How does the neurotransmitter GABA produce myriad forms of inhibition in the central nervous system (CNS), restraining and shaping electrical activity to prevent anxiety, agitation, seizures, chronic pain and sleep disturbance?
How does GABAergic dysfunction impair early brain circuit development and contribute to neurodevelopmental disorders?
The majority of fast synaptic inhibition in the CNS is mediated by GABA type A neurotransmitter receptors (GABAARs) which are chloride (Cl-) selective ligand-gated ion channels composed of five subunits (from up to 19 unique subunits in humans), with differential expression across brain regions, cell types and subcellular localization. The Jacob lab’s broad goal is to identify molecular mechanisms regulating dynamic GABAAR inhibition and understand how this impacts neurodevelopment and synaptic plasticity and is modified by drug treatment and pathological conditions. We use a combination of biochemical, pharmacological, functional and imaging based approaches.

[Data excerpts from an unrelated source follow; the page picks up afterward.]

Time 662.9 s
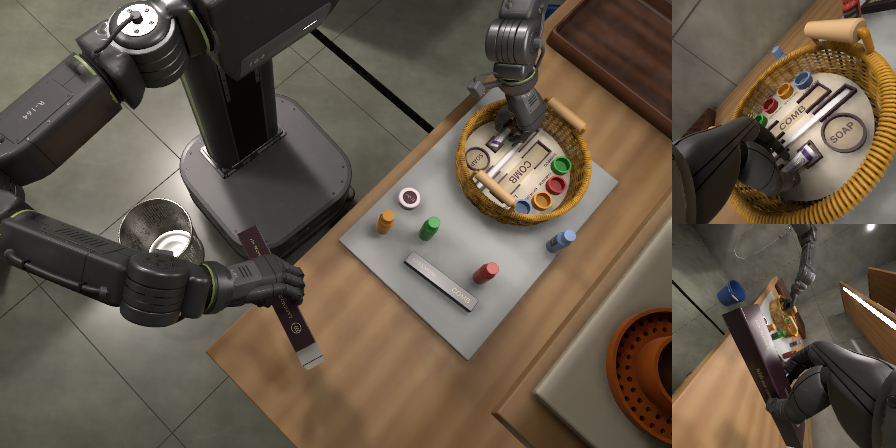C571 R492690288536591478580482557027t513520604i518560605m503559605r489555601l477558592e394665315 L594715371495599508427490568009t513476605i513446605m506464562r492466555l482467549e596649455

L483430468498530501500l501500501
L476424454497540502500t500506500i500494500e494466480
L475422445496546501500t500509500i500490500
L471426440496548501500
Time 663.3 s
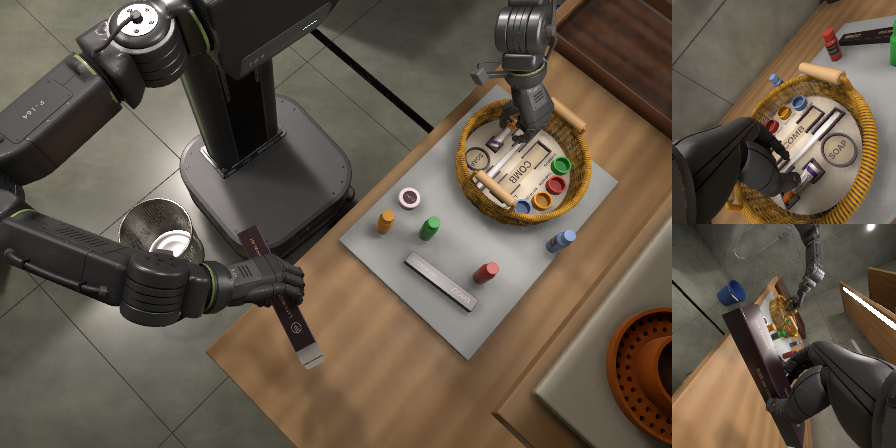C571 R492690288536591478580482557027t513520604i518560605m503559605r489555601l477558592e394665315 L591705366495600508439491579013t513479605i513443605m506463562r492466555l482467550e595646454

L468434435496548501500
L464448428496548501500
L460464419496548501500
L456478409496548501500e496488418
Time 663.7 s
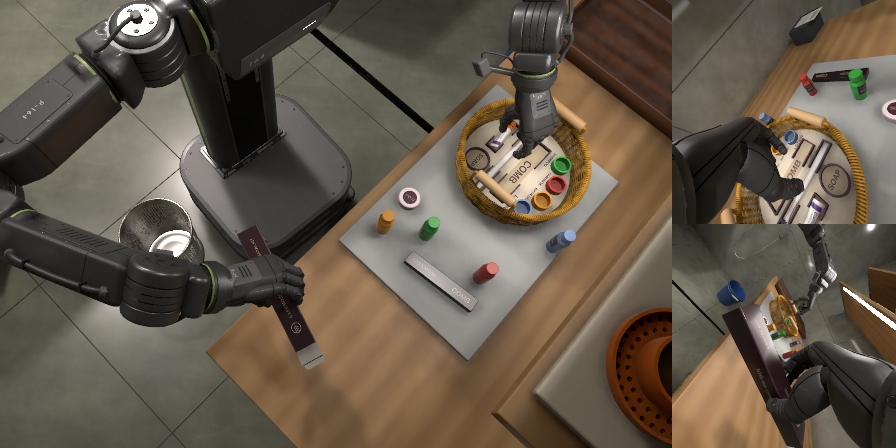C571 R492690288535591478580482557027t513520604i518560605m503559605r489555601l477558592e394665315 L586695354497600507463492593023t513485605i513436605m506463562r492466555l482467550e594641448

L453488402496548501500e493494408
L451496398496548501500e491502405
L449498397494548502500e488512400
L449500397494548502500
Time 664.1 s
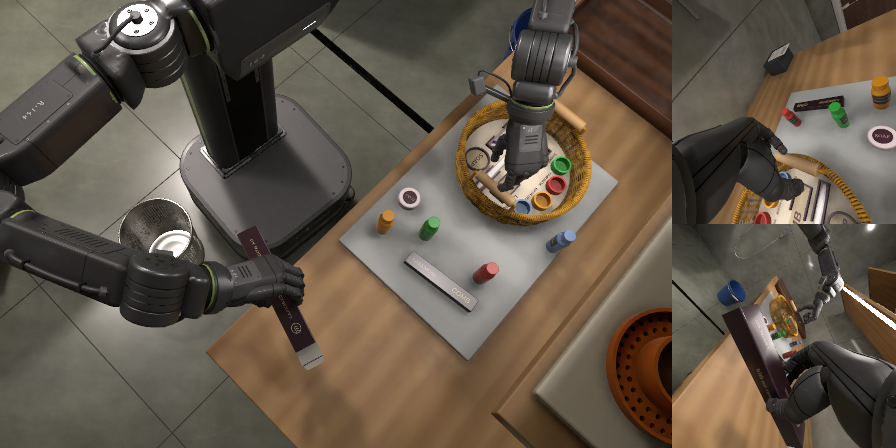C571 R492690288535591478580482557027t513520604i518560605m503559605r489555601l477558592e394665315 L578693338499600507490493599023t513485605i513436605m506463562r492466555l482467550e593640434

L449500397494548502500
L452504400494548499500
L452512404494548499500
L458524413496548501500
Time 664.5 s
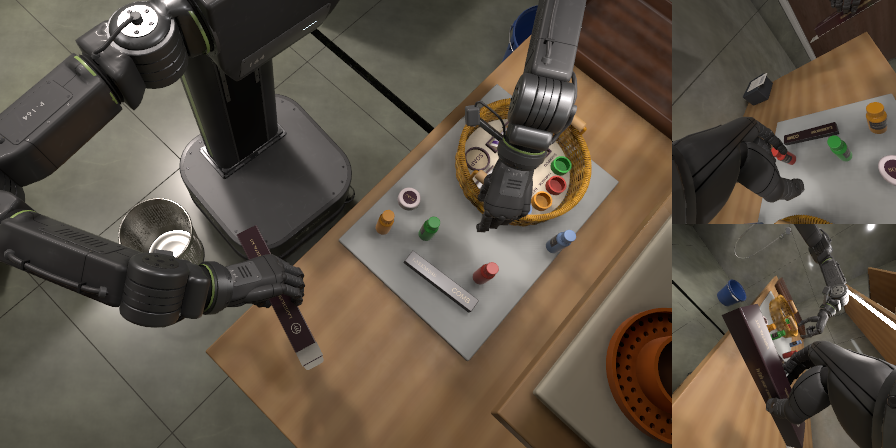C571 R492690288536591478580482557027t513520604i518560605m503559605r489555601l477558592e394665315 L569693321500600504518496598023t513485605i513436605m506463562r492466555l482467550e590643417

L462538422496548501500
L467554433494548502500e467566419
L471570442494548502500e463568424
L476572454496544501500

Benzodiazepine induced neuroplasticity
GABAAR are the sites of action of many clinically important drugs, including the benzodiazepines (BZs), which are front line treatments for anxiety, insomnia, schizophrenia and epilepsy. Although effective, BZ use is limited by the development of tolerance, dependence, and withdrawal. The Jacob lab is investigating modulation of GABAAR trafficking and inhibition by BZs and other GABAAR targeted drugs. More broadly, we are applying biochemical, proteomic, novel optical methods and electrophysiological approaches to identify neuroadaptations induced by BZ treatment both at excitatory and inhibitory synapses.
Significance: Knowledge generated by these studies will advance therapies to treat BZ tolerance.
GABA A receptor subtype regulation of brain circuit formation
Many neurodevelopmental disorders including autism, intellectual disability, and childhood epilepsy syndromes share a common cause – dysfunction in GABAergic neurotransmission. Mutations in GABAAR subunits and other imbalances in the ratio of excitatory/inhibitory neuronal signaling produce these pathologies. The majority of excitatory synapses in the brain are located at the end of dendritic spines, small protrusions from neuronal processes, with neighboring GABAergic synapses predominantly located on dendritic shafts but also found on dendritic spines. Importantly, GABAAR subunit composition largely defines receptor localization, interacting proteins, electrophysiological properties and drug sensitivities. The Jacob lab is investigating GABAAR subtype specific mechanisms regulating early neuronal development and circuit formation.
Significance: This research will improve understanding of how GABAergic dysfunction contributes to neurodevelopmental disorders.